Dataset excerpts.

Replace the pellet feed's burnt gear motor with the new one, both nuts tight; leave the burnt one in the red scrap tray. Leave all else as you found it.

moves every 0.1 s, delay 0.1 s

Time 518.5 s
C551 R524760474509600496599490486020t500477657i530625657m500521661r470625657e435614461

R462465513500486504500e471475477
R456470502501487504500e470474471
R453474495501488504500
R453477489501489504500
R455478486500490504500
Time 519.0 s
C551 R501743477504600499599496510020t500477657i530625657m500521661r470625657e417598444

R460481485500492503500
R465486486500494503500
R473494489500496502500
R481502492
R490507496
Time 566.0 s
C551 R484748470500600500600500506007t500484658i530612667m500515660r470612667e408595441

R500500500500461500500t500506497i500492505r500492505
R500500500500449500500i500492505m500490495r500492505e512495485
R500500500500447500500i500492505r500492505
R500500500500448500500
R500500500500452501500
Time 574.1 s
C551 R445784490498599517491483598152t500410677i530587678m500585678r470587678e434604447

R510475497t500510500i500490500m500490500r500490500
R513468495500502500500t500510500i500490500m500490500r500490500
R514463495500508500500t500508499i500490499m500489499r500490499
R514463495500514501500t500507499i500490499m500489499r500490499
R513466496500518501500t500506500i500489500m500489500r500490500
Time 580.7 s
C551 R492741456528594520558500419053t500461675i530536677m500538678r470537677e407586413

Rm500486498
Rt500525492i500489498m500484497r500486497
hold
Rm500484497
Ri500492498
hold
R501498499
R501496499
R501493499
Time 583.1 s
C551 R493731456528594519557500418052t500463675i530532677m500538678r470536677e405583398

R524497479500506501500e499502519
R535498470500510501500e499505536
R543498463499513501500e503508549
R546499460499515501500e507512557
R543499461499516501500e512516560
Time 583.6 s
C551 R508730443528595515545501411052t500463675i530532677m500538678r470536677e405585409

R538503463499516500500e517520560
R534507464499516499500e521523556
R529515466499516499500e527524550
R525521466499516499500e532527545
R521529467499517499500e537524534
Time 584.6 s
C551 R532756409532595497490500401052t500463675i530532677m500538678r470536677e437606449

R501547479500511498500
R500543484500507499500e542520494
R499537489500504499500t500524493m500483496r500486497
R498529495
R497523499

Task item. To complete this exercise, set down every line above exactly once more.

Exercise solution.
Replace the pellet feed's burnt gear motor with the new one, both nuts tight; leave the burnt one in the red scrap tray. Leave all else as you found it.

moves every 0.1 s, delay 0.1 s

Time 518.5 s
C551 R524760474509600496599490486020t500477657i530625657m500521661r470625657e435614461

R462465513500486504500e471475477
R456470502501487504500e470474471
R453474495501488504500
R453477489501489504500
R455478486500490504500
Time 519.0 s
C551 R501743477504600499599496510020t500477657i530625657m500521661r470625657e417598444

R460481485500492503500
R465486486500494503500
R473494489500496502500
R481502492
R490507496
Time 566.0 s
C551 R484748470500600500600500506007t500484658i530612667m500515660r470612667e408595441

R500500500500461500500t500506497i500492505r500492505
R500500500500449500500i500492505m500490495r500492505e512495485
R500500500500447500500i500492505r500492505
R500500500500448500500
R500500500500452501500
Time 574.1 s
C551 R445784490498599517491483598152t500410677i530587678m500585678r470587678e434604447

R510475497t500510500i500490500m500490500r500490500
R513468495500502500500t500510500i500490500m500490500r500490500
R514463495500508500500t500508499i500490499m500489499r500490499
R514463495500514501500t500507499i500490499m500489499r500490499
R513466496500518501500t500506500i500489500m500489500r500490500
Time 580.7 s
C551 R492741456528594520558500419053t500461675i530536677m500538678r470537677e407586413

Rm500486498
Rt500525492i500489498m500484497r500486497
hold
Rm500484497
Ri500492498
hold
R501498499
R501496499
R501493499
Time 583.1 s
C551 R493731456528594519557500418052t500463675i530532677m500538678r470536677e405583398

R524497479500506501500e499502519
R535498470500510501500e499505536
R543498463499513501500e503508549
R546499460499515501500e507512557
R543499461499516501500e512516560
Time 583.6 s
C551 R508730443528595515545501411052t500463675i530532677m500538678r470536677e405585409

R538503463499516500500e517520560
R534507464499516499500e521523556
R529515466499516499500e527524550
R525521466499516499500e532527545
R521529467499517499500e537524534
Time 584.6 s
C551 R532756409532595497490500401052t500463675i530532677m500538678r470536677e437606449

R501547479500511498500
R500543484500507499500e542520494
R499537489500504499500t500524493m500483496r500486497
R498529495
R497523499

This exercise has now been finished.